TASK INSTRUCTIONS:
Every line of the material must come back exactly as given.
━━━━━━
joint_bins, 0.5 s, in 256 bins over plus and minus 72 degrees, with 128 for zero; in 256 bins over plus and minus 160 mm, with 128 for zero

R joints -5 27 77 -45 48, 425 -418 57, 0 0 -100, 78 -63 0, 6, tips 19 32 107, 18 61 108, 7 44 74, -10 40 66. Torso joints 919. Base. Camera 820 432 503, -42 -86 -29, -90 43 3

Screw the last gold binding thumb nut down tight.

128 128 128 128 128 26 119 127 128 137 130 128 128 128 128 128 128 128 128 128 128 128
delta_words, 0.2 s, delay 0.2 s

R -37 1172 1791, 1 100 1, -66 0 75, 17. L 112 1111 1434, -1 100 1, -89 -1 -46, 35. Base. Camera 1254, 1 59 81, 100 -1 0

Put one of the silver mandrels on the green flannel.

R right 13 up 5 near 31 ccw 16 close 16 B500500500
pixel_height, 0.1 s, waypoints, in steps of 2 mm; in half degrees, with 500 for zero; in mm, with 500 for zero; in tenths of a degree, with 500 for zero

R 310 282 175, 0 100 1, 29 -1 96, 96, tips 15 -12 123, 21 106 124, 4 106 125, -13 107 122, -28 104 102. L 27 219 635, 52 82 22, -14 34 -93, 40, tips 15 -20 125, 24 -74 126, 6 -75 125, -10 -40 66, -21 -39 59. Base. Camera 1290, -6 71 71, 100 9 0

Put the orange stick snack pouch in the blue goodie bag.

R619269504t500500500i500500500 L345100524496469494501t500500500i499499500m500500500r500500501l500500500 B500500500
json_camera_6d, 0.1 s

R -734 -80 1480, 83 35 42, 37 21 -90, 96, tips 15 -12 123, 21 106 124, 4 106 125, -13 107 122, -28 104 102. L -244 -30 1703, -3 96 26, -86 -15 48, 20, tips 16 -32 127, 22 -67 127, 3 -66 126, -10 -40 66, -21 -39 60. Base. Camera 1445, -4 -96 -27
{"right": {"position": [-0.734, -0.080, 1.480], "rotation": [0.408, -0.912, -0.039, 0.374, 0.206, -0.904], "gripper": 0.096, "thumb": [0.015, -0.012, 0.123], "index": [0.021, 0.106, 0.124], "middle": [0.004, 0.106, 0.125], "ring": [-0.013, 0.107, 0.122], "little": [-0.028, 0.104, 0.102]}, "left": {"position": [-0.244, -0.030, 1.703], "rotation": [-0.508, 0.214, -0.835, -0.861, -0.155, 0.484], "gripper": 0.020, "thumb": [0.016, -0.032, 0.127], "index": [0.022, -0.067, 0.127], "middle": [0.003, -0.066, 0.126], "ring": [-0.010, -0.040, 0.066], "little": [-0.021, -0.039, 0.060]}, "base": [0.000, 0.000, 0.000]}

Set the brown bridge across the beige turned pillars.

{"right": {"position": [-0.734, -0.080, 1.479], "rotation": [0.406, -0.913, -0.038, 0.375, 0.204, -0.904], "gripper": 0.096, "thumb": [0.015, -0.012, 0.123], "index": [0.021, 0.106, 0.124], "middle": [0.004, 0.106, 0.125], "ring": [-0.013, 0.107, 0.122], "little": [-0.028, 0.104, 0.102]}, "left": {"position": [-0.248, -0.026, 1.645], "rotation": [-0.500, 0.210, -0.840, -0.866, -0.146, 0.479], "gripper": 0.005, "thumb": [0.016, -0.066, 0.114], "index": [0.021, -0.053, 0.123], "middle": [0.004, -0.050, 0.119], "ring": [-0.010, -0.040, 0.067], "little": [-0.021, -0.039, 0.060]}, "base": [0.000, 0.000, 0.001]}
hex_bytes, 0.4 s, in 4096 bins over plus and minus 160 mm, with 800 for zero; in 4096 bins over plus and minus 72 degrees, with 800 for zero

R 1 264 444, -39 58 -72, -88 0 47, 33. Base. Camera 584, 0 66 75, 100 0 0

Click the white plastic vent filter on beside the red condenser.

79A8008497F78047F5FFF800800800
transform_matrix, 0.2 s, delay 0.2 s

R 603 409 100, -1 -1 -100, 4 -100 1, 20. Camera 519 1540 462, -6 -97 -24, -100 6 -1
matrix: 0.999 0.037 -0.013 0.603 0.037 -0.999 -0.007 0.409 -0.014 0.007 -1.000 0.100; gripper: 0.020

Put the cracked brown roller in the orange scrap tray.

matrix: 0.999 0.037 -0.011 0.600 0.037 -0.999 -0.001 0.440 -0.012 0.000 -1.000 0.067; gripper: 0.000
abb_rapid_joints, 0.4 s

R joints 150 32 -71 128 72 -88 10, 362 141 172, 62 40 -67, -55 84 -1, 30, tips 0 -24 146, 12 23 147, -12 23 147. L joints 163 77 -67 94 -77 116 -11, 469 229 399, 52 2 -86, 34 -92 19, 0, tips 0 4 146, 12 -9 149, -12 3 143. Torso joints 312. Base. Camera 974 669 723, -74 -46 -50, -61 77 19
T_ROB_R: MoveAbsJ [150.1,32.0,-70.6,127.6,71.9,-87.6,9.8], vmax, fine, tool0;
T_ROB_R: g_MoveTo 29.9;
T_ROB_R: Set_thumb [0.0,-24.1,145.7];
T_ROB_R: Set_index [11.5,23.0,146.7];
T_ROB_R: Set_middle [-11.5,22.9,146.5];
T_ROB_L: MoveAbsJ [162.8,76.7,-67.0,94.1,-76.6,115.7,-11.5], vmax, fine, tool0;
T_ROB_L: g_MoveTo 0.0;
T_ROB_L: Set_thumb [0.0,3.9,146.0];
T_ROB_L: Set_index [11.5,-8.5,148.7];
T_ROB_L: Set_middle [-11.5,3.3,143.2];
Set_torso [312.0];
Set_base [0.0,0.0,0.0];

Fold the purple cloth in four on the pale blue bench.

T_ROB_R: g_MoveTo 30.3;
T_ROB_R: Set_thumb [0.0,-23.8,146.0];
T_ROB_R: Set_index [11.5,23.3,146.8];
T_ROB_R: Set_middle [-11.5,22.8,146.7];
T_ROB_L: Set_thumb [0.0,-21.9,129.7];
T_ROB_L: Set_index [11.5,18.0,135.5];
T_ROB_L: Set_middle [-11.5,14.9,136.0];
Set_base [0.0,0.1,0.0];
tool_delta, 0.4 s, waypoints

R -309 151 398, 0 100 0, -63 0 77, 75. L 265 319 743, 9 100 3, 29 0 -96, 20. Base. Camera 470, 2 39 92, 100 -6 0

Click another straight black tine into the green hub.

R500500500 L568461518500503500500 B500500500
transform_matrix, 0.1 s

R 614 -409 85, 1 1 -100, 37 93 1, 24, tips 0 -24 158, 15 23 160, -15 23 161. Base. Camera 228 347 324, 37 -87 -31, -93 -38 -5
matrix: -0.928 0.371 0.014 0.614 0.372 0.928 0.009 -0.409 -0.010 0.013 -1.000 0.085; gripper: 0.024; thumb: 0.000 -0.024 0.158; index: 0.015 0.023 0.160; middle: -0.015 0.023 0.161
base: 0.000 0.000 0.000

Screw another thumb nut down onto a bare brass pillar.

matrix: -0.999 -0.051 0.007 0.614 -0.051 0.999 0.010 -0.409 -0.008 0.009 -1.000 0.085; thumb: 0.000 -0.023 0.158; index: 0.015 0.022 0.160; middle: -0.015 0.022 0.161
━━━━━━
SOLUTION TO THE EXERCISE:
joint_bins, 0.5 s, in 256 bins over plus and minus 72 degrees, with 128 for zero; in 256 bins over plus and minus 160 mm, with 128 for zero

R joints -5 27 77 -45 48, 425 -418 57, 0 0 -100, 78 -63 0, 6, tips 19 32 107, 18 61 108, 7 44 74, -10 40 66. Torso joints 919. Base. Camera 820 432 503, -42 -86 -29, -90 43 3

Screw the last gold binding thumb nut down tight.

128 128 128 128 128 26 119 127 128 137 130 128 128 128 128 128 128 128 128 128 128 128
delta_words, 0.2 s, delay 0.2 s

R -37 1172 1791, 1 100 1, -66 0 75, 17. L 112 1111 1434, -1 100 1, -89 -1 -46, 35. Base. Camera 1254, 1 59 81, 100 -1 0

Put one of the silver mandrels on the green flannel.

R right 13 up 5 near 31 ccw 16 close 16 B500500500
pixel_height, 0.1 s, waypoints, in steps of 2 mm; in half degrees, with 500 for zero; in mm, with 500 for zero; in tenths of a degree, with 500 for zero

R 310 282 175, 0 100 1, 29 -1 96, 96, tips 15 -12 123, 21 106 124, 4 106 125, -13 107 122, -28 104 102. L 27 219 635, 52 82 22, -14 34 -93, 40, tips 15 -20 125, 24 -74 126, 6 -75 125, -10 -40 66, -21 -39 59. Base. Camera 1290, -6 71 71, 100 9 0

Put the orange stick snack pouch in the blue goodie bag.

R619269504t500500500i500500500 L345100524496469494501t500500500i499499500m500500500r500500501l500500500 B500500500
json_camera_6d, 0.1 s

R -734 -80 1480, 83 35 42, 37 21 -90, 96, tips 15 -12 123, 21 106 124, 4 106 125, -13 107 122, -28 104 102. L -244 -30 1703, -3 96 26, -86 -15 48, 20, tips 16 -32 127, 22 -67 127, 3 -66 126, -10 -40 66, -21 -39 60. Base. Camera 1445, -4 -96 -27
{"right": {"position": [-0.734, -0.080, 1.480], "rotation": [0.408, -0.912, -0.039, 0.374, 0.206, -0.904], "gripper": 0.096, "thumb": [0.015, -0.012, 0.123], "index": [0.021, 0.106, 0.124], "middle": [0.004, 0.106, 0.125], "ring": [-0.013, 0.107, 0.122], "little": [-0.028, 0.104, 0.102]}, "left": {"position": [-0.244, -0.030, 1.703], "rotation": [-0.508, 0.214, -0.835, -0.861, -0.155, 0.484], "gripper": 0.020, "thumb": [0.016, -0.032, 0.127], "index": [0.022, -0.067, 0.127], "middle": [0.003, -0.066, 0.126], "ring": [-0.010, -0.040, 0.066], "little": [-0.021, -0.039, 0.060]}, "base": [0.000, 0.000, 0.000]}

Set the brown bridge across the beige turned pillars.

{"right": {"position": [-0.734, -0.080, 1.479], "rotation": [0.406, -0.913, -0.038, 0.375, 0.204, -0.904], "gripper": 0.096, "thumb": [0.015, -0.012, 0.123], "index": [0.021, 0.106, 0.124], "middle": [0.004, 0.106, 0.125], "ring": [-0.013, 0.107, 0.122], "little": [-0.028, 0.104, 0.102]}, "left": {"position": [-0.248, -0.026, 1.645], "rotation": [-0.500, 0.210, -0.840, -0.866, -0.146, 0.479], "gripper": 0.005, "thumb": [0.016, -0.066, 0.114], "index": [0.021, -0.053, 0.123], "middle": [0.004, -0.050, 0.119], "ring": [-0.010, -0.040, 0.067], "little": [-0.021, -0.039, 0.060]}, "base": [0.000, 0.000, 0.001]}
hex_bytes, 0.4 s, in 4096 bins over plus and minus 160 mm, with 800 for zero; in 4096 bins over plus and minus 72 degrees, with 800 for zero

R 1 264 444, -39 58 -72, -88 0 47, 33. Base. Camera 584, 0 66 75, 100 0 0

Click the white plastic vent filter on beside the red condenser.

79A8008497F78047F5FFF800800800
transform_matrix, 0.2 s, delay 0.2 s

R 603 409 100, -1 -1 -100, 4 -100 1, 20. Camera 519 1540 462, -6 -97 -24, -100 6 -1
matrix: 0.999 0.037 -0.013 0.603 0.037 -0.999 -0.007 0.409 -0.014 0.007 -1.000 0.100; gripper: 0.020

Put the cracked brown roller in the orange scrap tray.

matrix: 0.999 0.037 -0.011 0.600 0.037 -0.999 -0.001 0.440 -0.012 0.000 -1.000 0.067; gripper: 0.000
abb_rapid_joints, 0.4 s

R joints 150 32 -71 128 72 -88 10, 362 141 172, 62 40 -67, -55 84 -1, 30, tips 0 -24 146, 12 23 147, -12 23 147. L joints 163 77 -67 94 -77 116 -11, 469 229 399, 52 2 -86, 34 -92 19, 0, tips 0 4 146, 12 -9 149, -12 3 143. Torso joints 312. Base. Camera 974 669 723, -74 -46 -50, -61 77 19
T_ROB_R: MoveAbsJ [150.1,32.0,-70.6,127.6,71.9,-87.6,9.8], vmax, fine, tool0;
T_ROB_R: g_MoveTo 29.9;
T_ROB_R: Set_thumb [0.0,-24.1,145.7];
T_ROB_R: Set_index [11.5,23.0,146.7];
T_ROB_R: Set_middle [-11.5,22.9,146.5];
T_ROB_L: MoveAbsJ [162.8,76.7,-67.0,94.1,-76.6,115.7,-11.5], vmax, fine, tool0;
T_ROB_L: g_MoveTo 0.0;
T_ROB_L: Set_thumb [0.0,3.9,146.0];
T_ROB_L: Set_index [11.5,-8.5,148.7];
T_ROB_L: Set_middle [-11.5,3.3,143.2];
Set_torso [312.0];
Set_base [0.0,0.0,0.0];

Fold the purple cloth in four on the pale blue bench.

T_ROB_R: g_MoveTo 30.3;
T_ROB_R: Set_thumb [0.0,-23.8,146.0];
T_ROB_R: Set_index [11.5,23.3,146.8];
T_ROB_R: Set_middle [-11.5,22.8,146.7];
T_ROB_L: Set_thumb [0.0,-21.9,129.7];
T_ROB_L: Set_index [11.5,18.0,135.5];
T_ROB_L: Set_middle [-11.5,14.9,136.0];
Set_base [0.0,0.1,0.0];
tool_delta, 0.4 s, waypoints

R -309 151 398, 0 100 0, -63 0 77, 75. L 265 319 743, 9 100 3, 29 0 -96, 20. Base. Camera 470, 2 39 92, 100 -6 0

Click another straight black tine into the green hub.

R500500500 L568461518500503500500 B500500500
transform_matrix, 0.1 s

R 614 -409 85, 1 1 -100, 37 93 1, 24, tips 0 -24 158, 15 23 160, -15 23 161. Base. Camera 228 347 324, 37 -87 -31, -93 -38 -5
matrix: -0.928 0.371 0.014 0.614 0.372 0.928 0.009 -0.409 -0.010 0.013 -1.000 0.085; gripper: 0.024; thumb: 0.000 -0.024 0.158; index: 0.015 0.023 0.160; middle: -0.015 0.023 0.161
base: 0.000 0.000 0.000

Screw another thumb nut down onto a bare brass pillar.

matrix: -0.999 -0.051 0.007 0.614 -0.051 0.999 0.010 -0.409 -0.008 0.009 -1.000 0.085; thumb: 0.000 -0.023 0.158; index: 0.015 0.022 0.160; middle: -0.015 0.022 0.161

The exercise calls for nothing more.